**Summary**
We are seeking a Data Scientist to analyze anonymized consumer interaction data and uncover patterns in unstructured language across call center and cross-channel conversations. The primary goal is to identify intent, surface trends, and turn language into structured insights that can inform content strategy and web experiences.
**General information**
This engagement focuses on a large historical dataset collected over 10 years across consumer information and interaction touchpoints. The data includes call center and cross-channel interactions, with existing KPI reporting around areas such as conflict types and call duration, but limited analysis of the underlying unstructured language.

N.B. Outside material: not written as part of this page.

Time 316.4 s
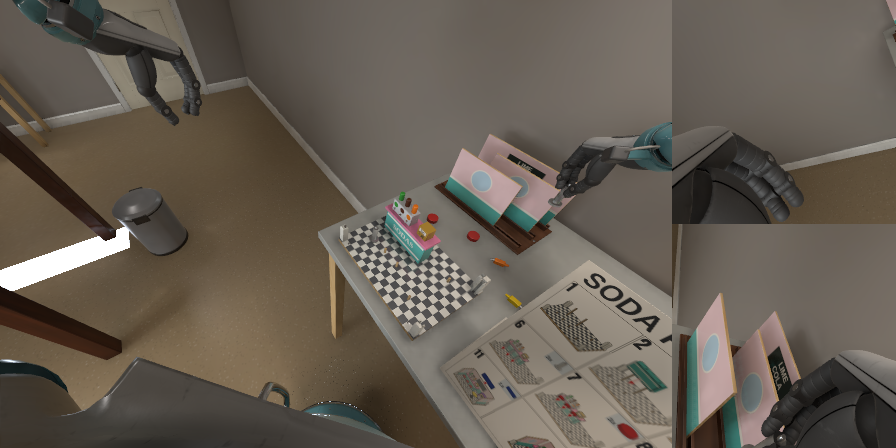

The data sits in a homegrown database and Azure environment, with an anonymized semantic layer. The initial phase will be exploratory and somewhat open-ended, starting with manual exports of conversation data before more connected pipelines are established. This role will work closely with a Program Manager supporting the broader effort.
**Tasks and Deliverables**
\- Analyze anonymized consumer interaction and call center conversation data.
\- Review exported conversation data across channels, brands, and interaction types.
\- Identify intent patterns within unstructured language and conversation content.
\- Spot trends in customer language not captured by existing KPI reporting.
\- Convert unstructured language into structured insights and usable analysis frameworks.
\- Develop recommendations on how findings can inform content strategy.
\- Explore how LLM-era language analysis can support web content decisions.
\- Collaborate closely with the paired Program Manager on analysis priorities and outputs.
**Required experience**
\- Proven experience as a Data Scientist working with large-scale datasets.
\- Strong experience analyzing unstructured text or language-based data.
\- Experience identifying trends, patterns, and intent signals from customer interactions.
\- Ability to translate exploratory analysis into structured, actionable insights.
\- Experience working with anonymized or sensitive consumer data.
\- Familiarity with Azure-based data environments.
**Engagement highlights**
\- Opportunity to shape the first meaningful language analysis of a rich 10-year dataset.
\- High-ownership engagement with room to define the analytical approach.
\- Direct impact on how customer language insights inform content and web strategy.